Photo by Zachary DeBottis from Pexels

EVPs, ENDS, vapes – no matter the name, these products must not be accessible to minors. And prevention starts right at the top of the industry, writes Carola Koblitz

Although electronic vapour products (EVPs) were developed as harm reduction tools to assist adult smokers to reduce or quit smoking, the appeal these products hold for under-18s continues to be a hot topic in the media. 

Across the globe, countries such as the United Kingdom, New Zealand and Australia have promulgated regulations that restrict the sale of these products to minors. And now, it’s time for South Africa to follow suit.

“In the UK, for example, it is illegal not only for retailers to sell e-liquids containing nicotine to those under the age of 18, but it is also illegal for any adult to purchase these for a minor. Vendors found breaking these laws are hit with fines of up to £2,500 [R51,325],” says Asanda Gcoyi, CEO of the Vapour Products Association of South Africa (VPASA).

In South Africa, VPASA has taken the lead by advising its members and the sector as a whole to begin self-regulating.

“We insist that all VPASA members sign a code of conduct which, among other things, restricts the sale of vaping products to anyone under the age of 18.”

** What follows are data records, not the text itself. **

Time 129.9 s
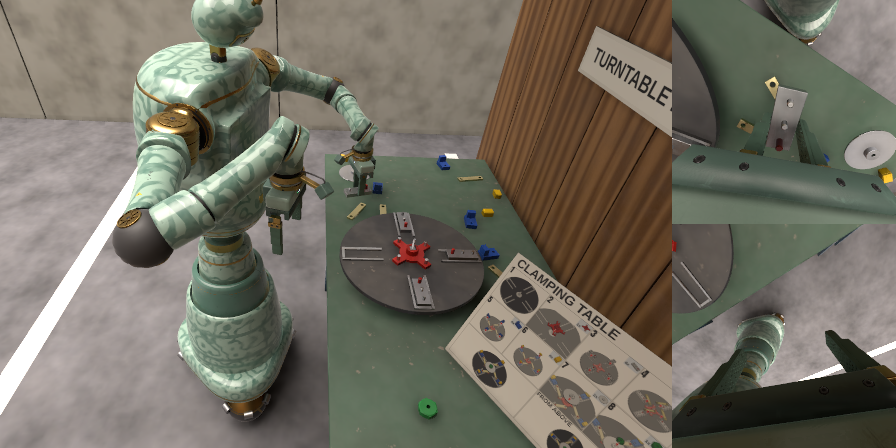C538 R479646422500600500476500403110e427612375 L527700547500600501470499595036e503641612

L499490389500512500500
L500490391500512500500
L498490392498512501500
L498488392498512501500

Although more than 65% of the South African vaping industry already holds VPASA membership and are thus signatories to its Code of Conduct, Gcoyi believes a more proactive approach is required across the entire industry. As a result, this March, VPASA launched its Youth Access Prevention campaign aimed at retailers of vaping products, and to assist in raising awareness of EVPs amongst parents.

“Any responsible parent will educate their children about sex, alcohol and smoking cigarettes,” says Gcoyi, who is a parent herself. “I don’t know why we are not educating them about vaping products as well. Parents don’t seem to see the need to talk about these, perhaps because they do not understand the purpose of EVPs themselves.”

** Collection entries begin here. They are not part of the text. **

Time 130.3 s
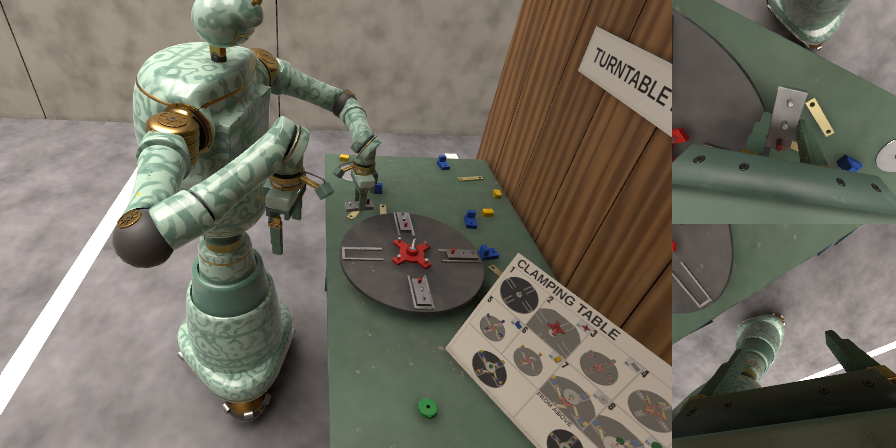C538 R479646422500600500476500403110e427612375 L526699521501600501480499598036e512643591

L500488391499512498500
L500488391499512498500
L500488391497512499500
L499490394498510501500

For this reason, she believes the onus rests on the industry to play this critical education role.

As part of its campaign, which will run through April, VPASA has produced an industry guide that emphasises the importance of restricting sales of nicotine-containing products to youth. This guide is based on restrictions already in place in the UK, and advises all EVP retailers to ensure their staff are appropriately trained – not only in the products they sell, but in restricting sales to minors through age verification.

“It’s often awkward for retail staff to ask customers for proof of age, but the guide defines four clear ways in which to do this effectively,” explains Gcoyi.

The first of these is early intervention, which occurs when youth enter a store and it is suspected they will attempt to buy vaping products. To have appropriate signage on display that indicates sales to minors will not be allowed will often deter attempts to purchase. Should this prove insufficient, staff should then also be able to offer clear explanations when asking for physical proof of age, making potential customers aware that this is best practice standards and not personal. Likewise, staff must remain calm, polite and professional throughout the interaction. If a situation escalates during age verification efforts, they should remove themselves from the situation and ask management for assistance.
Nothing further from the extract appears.